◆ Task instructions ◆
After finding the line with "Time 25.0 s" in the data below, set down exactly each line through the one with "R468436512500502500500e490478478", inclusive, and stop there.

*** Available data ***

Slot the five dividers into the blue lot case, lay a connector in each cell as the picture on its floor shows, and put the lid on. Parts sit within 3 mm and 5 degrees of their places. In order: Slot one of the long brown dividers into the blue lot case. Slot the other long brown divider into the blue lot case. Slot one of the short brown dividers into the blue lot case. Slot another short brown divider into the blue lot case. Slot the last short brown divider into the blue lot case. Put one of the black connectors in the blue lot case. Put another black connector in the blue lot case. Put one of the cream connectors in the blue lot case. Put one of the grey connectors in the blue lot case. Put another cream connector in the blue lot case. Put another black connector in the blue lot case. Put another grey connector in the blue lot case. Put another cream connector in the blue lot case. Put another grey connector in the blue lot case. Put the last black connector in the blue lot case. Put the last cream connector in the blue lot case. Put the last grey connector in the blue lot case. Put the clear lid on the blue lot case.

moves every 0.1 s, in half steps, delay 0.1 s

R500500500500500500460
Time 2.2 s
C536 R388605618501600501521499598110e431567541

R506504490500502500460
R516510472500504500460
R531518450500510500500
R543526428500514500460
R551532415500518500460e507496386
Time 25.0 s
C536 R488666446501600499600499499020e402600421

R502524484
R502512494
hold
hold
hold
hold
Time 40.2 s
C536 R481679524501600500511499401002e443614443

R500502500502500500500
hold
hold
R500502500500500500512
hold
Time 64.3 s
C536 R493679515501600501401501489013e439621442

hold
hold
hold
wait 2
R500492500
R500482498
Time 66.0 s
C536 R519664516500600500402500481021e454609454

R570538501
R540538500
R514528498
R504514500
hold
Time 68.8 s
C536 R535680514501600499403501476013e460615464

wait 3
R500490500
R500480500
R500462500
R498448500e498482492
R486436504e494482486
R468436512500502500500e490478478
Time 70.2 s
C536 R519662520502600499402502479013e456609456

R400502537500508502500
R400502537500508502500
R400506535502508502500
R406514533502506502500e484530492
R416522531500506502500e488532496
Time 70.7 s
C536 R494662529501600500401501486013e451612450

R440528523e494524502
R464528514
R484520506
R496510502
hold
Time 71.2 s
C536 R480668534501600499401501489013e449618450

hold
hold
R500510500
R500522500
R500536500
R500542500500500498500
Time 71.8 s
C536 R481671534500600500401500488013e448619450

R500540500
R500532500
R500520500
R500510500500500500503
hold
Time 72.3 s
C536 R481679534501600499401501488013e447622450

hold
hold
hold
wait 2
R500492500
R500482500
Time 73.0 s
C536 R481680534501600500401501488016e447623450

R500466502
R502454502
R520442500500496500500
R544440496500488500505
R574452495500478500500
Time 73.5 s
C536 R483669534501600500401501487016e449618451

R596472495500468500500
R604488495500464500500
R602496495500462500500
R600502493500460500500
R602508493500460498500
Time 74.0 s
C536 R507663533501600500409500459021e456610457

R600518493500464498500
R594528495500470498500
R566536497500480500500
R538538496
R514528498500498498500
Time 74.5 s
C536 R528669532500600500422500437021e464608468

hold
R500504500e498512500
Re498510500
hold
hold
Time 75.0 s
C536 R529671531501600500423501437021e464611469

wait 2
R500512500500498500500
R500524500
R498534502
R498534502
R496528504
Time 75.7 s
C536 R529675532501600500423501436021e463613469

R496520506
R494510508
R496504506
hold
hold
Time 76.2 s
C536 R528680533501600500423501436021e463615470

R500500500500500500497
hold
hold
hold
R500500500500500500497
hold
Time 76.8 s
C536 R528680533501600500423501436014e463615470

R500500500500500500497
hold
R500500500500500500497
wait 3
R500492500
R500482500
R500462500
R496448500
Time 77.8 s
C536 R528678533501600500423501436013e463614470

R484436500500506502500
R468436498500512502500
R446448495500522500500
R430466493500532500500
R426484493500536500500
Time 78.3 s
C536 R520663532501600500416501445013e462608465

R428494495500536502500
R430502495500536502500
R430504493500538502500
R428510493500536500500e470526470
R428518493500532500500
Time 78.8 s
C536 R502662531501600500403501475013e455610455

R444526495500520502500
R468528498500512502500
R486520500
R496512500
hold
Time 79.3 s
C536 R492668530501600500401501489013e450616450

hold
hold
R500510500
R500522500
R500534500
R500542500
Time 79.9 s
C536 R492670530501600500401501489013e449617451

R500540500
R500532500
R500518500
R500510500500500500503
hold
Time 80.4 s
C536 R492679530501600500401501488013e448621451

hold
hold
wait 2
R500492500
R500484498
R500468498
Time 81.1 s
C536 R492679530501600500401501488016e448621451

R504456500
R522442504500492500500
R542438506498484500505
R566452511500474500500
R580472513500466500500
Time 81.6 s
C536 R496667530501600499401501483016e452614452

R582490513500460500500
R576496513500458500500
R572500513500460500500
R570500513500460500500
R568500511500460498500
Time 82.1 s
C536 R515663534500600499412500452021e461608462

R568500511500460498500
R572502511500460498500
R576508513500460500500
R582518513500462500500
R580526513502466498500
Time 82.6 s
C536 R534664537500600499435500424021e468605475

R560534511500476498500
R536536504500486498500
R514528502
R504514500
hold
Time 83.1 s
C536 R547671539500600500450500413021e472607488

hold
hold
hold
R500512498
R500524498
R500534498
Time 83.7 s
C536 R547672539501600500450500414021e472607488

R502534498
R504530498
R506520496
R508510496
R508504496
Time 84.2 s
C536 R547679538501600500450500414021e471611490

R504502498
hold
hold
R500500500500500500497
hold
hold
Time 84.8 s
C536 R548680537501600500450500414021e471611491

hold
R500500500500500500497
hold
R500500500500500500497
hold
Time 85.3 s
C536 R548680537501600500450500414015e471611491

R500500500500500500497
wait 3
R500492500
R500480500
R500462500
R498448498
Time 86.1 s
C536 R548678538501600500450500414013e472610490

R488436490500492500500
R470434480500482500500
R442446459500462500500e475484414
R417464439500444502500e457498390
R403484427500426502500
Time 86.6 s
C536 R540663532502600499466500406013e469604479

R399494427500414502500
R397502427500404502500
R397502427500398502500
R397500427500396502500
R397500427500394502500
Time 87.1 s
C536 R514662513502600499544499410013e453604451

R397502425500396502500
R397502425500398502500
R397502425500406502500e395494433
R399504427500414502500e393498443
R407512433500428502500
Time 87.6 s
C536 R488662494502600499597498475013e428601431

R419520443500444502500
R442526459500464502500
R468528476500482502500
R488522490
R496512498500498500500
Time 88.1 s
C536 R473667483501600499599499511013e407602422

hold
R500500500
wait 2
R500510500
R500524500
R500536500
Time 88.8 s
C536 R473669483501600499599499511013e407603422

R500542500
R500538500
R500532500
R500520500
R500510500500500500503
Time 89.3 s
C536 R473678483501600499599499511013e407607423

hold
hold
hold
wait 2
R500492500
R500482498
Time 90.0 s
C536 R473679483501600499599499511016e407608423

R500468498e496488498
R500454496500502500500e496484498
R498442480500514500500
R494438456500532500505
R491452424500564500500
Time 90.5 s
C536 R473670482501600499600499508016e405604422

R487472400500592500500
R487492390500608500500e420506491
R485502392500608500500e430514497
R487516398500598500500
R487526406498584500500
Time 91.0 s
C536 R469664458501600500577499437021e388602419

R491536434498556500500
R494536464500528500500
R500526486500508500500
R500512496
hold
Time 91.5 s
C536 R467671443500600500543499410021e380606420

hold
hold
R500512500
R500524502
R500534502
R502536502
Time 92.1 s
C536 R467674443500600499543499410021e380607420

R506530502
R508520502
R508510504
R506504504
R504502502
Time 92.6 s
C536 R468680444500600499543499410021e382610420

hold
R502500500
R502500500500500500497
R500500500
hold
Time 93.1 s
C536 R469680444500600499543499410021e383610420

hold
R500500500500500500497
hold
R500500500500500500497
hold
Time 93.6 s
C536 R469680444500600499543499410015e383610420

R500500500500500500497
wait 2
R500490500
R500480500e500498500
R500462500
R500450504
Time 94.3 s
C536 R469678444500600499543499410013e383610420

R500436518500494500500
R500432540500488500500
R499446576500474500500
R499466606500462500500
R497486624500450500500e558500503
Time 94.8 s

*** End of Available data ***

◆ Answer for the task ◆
Time 25.0 s
C536 R488666446501600499600499499020e402600421

R502524484
R502512494
hold
hold
hold
hold
Time 40.2 s
C536 R481679524501600500511499401002e443614443

R500502500502500500500
hold
hold
R500502500500500500512
hold
Time 64.3 s
C536 R493679515501600501401501489013e439621442

hold
hold
hold
wait 2
R500492500
R500482498
Time 66.0 s
C536 R519664516500600500402500481021e454609454

R570538501
R540538500
R514528498
R504514500
hold
Time 68.8 s
C536 R535680514501600499403501476013e460615464

wait 3
R500490500
R500480500
R500462500
R498448500e498482492
R486436504e494482486
R468436512500502500500e490478478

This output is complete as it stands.